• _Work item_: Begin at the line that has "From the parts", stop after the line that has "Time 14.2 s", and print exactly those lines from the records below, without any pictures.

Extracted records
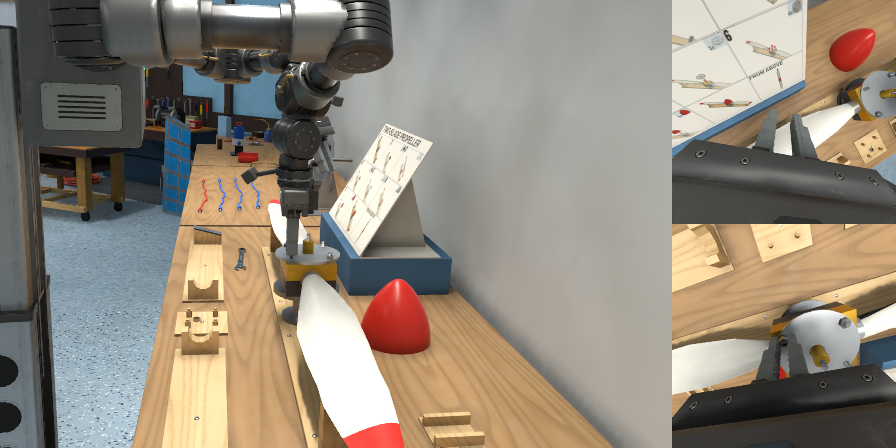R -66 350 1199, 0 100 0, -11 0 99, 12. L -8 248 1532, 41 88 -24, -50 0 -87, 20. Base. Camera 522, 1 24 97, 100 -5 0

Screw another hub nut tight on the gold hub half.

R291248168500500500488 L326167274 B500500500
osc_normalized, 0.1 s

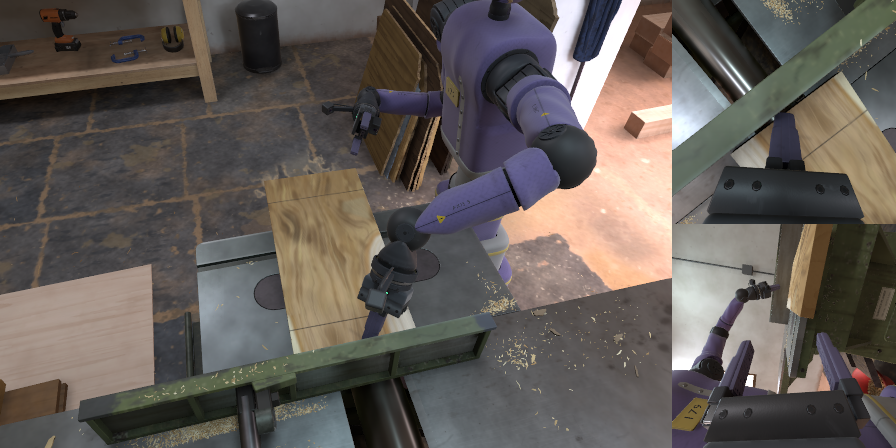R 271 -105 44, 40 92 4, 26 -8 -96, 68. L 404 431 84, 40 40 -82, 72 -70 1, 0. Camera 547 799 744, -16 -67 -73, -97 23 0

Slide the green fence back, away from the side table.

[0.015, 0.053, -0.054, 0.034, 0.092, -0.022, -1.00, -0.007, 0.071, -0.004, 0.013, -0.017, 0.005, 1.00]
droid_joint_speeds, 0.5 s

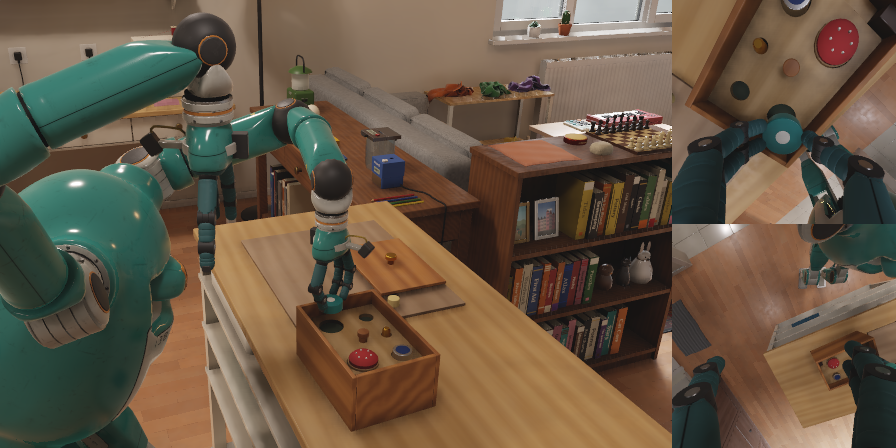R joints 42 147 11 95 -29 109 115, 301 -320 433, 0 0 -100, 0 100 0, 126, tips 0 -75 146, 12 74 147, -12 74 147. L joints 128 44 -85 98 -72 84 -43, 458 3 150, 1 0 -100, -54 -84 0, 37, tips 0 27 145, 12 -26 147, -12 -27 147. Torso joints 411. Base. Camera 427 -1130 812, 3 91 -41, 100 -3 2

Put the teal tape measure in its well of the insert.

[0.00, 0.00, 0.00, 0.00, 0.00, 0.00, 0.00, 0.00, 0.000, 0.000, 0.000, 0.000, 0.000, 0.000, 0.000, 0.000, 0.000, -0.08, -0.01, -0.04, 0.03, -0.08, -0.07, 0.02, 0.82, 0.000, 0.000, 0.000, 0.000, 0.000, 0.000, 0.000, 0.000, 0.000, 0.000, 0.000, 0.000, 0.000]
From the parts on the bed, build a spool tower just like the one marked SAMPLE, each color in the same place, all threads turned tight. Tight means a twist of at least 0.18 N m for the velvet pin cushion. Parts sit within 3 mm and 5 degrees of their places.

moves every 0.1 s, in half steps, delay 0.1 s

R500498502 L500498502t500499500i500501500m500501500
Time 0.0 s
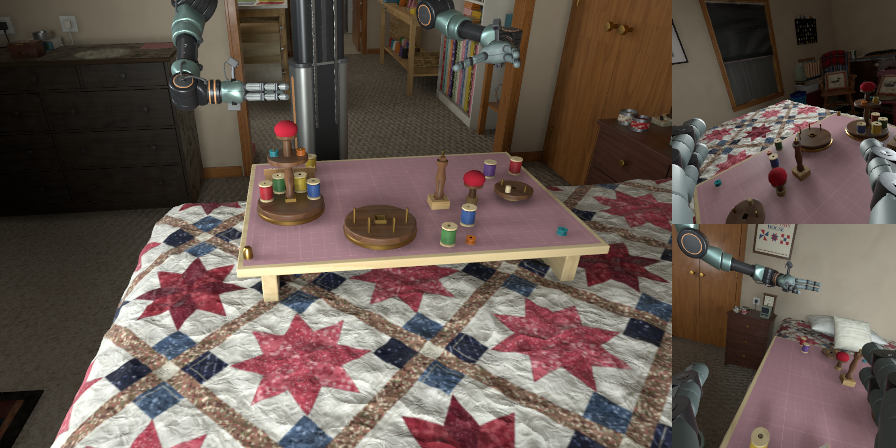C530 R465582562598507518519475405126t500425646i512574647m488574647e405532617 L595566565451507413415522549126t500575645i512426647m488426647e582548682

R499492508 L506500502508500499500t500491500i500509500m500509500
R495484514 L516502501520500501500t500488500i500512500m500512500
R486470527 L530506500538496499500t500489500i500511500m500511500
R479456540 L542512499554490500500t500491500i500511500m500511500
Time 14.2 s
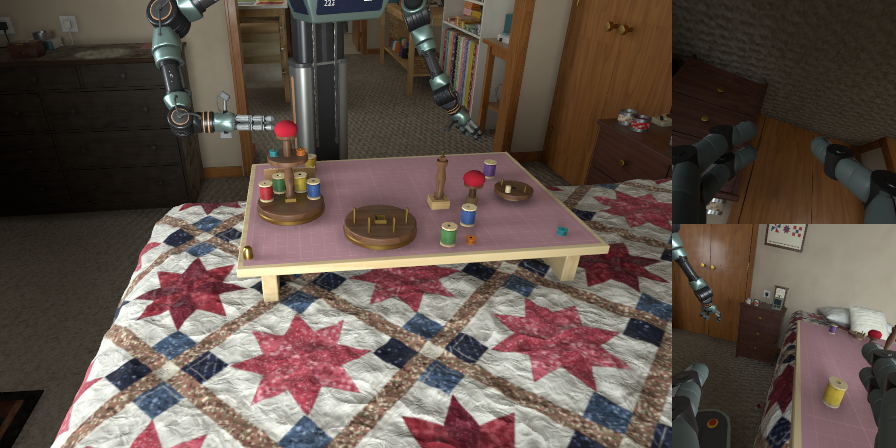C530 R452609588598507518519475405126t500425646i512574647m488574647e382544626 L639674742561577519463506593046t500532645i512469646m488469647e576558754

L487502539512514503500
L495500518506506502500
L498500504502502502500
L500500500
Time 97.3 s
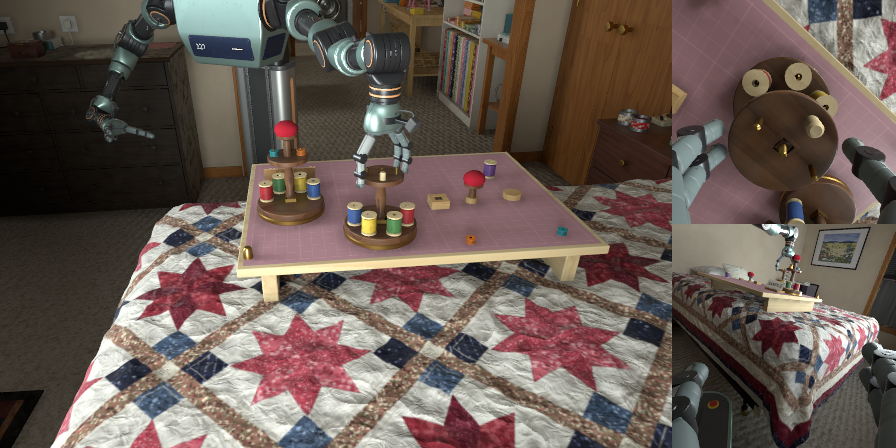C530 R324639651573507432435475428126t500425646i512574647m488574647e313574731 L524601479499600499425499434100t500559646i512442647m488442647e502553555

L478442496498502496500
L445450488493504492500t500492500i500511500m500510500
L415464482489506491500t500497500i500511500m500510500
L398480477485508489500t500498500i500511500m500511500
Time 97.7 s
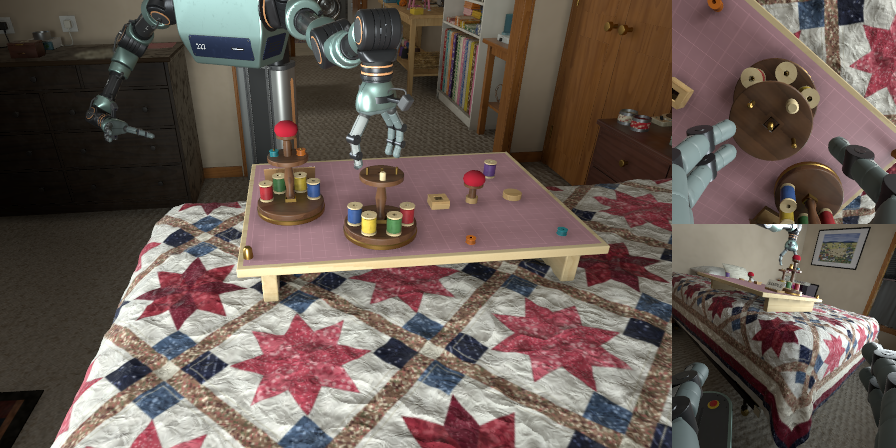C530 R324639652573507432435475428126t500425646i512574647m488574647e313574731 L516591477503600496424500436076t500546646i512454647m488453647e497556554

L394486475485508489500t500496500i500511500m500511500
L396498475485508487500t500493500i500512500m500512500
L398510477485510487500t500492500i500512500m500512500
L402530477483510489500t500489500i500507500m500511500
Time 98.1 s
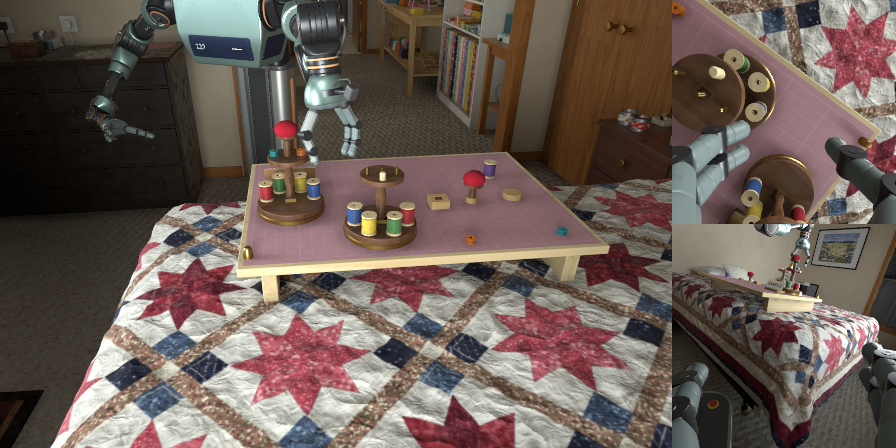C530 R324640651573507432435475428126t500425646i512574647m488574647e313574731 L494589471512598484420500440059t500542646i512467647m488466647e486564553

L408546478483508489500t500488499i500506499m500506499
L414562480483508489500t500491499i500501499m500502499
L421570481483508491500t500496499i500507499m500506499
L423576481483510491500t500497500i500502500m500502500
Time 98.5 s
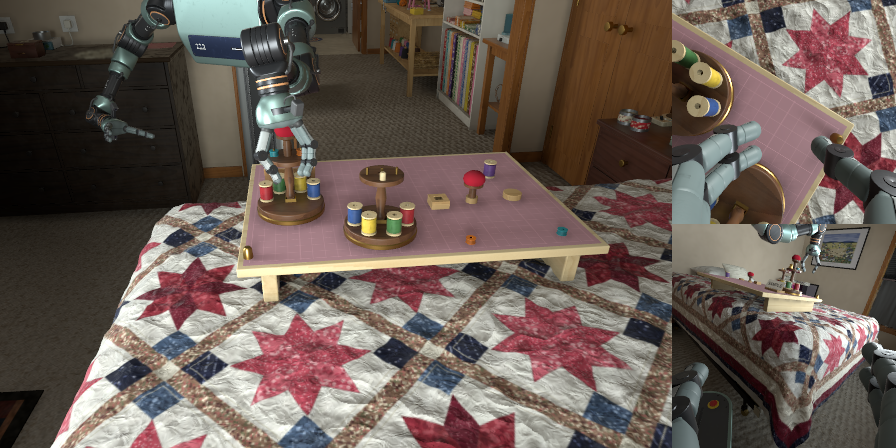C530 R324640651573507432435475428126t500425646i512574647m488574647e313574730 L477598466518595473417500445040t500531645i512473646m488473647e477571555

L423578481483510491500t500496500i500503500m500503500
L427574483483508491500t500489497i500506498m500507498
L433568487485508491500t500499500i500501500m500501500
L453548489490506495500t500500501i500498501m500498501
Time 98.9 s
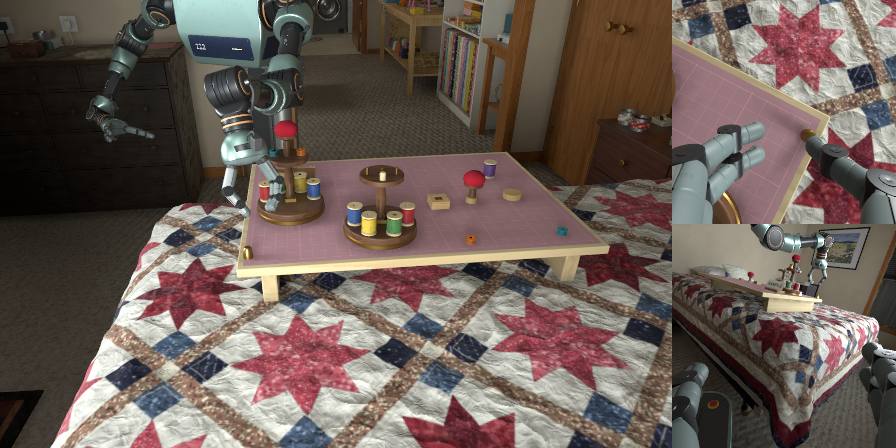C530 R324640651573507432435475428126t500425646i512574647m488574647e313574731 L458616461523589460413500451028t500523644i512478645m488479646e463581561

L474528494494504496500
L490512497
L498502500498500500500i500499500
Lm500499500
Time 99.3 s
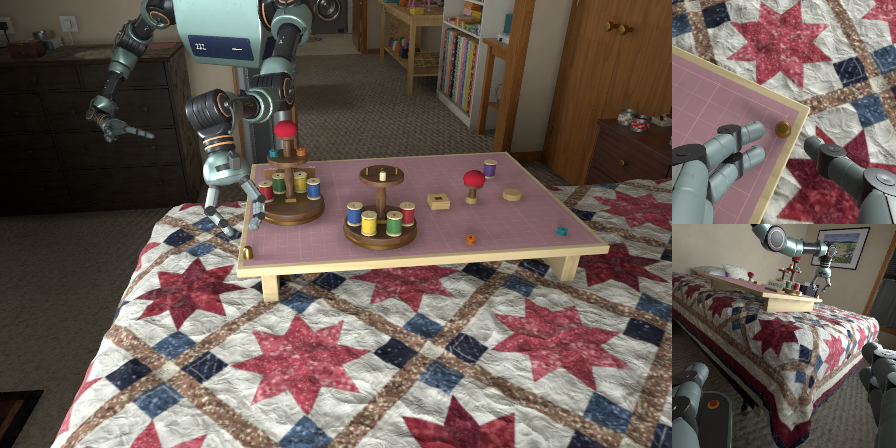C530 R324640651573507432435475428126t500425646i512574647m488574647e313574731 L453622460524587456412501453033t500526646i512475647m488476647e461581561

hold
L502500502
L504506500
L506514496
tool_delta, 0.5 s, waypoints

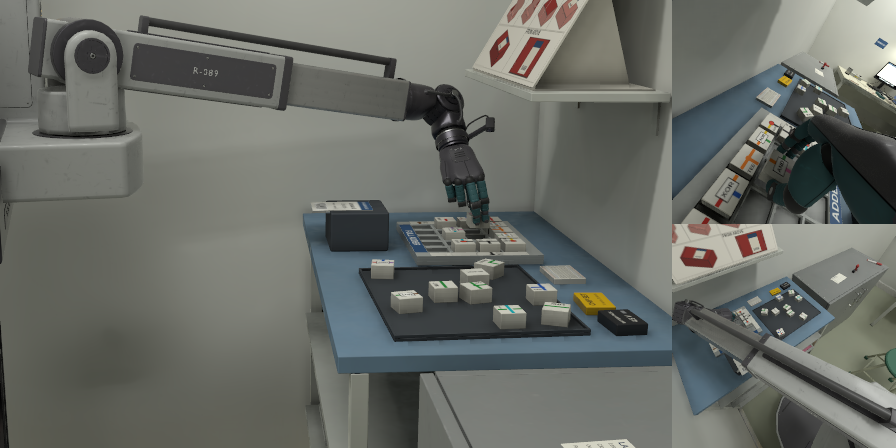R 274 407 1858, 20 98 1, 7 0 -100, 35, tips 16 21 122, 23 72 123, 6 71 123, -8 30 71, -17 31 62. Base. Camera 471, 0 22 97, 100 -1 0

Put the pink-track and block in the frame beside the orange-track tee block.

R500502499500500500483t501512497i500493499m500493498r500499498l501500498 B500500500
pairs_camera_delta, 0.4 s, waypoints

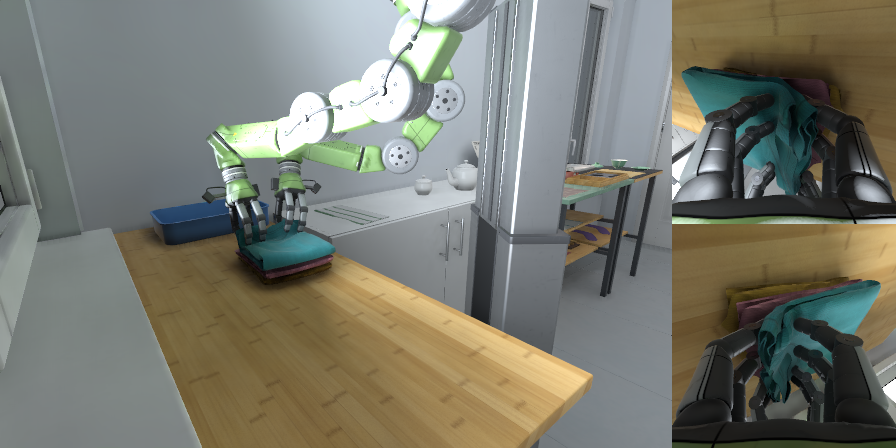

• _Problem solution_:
From the parts on the bed, build a spool tower just like the one marked SAMPLE, each color in the same place, all threads turned tight. Tight means a twist of at least 0.18 N m for the velvet pin cushion. Parts sit within 3 mm and 5 degrees of their places.

moves every 0.1 s, in half steps, delay 0.1 s

R500498502 L500498502t500499500i500501500m500501500
Time 0.0 s
C530 R465582562598507518519475405126t500425646i512574647m488574647e405532617 L595566565451507413415522549126t500575645i512426647m488426647e582548682

R499492508 L506500502508500499500t500491500i500509500m500509500
R495484514 L516502501520500501500t500488500i500512500m500512500
R486470527 L530506500538496499500t500489500i500511500m500511500
R479456540 L542512499554490500500t500491500i500511500m500511500
Time 14.2 s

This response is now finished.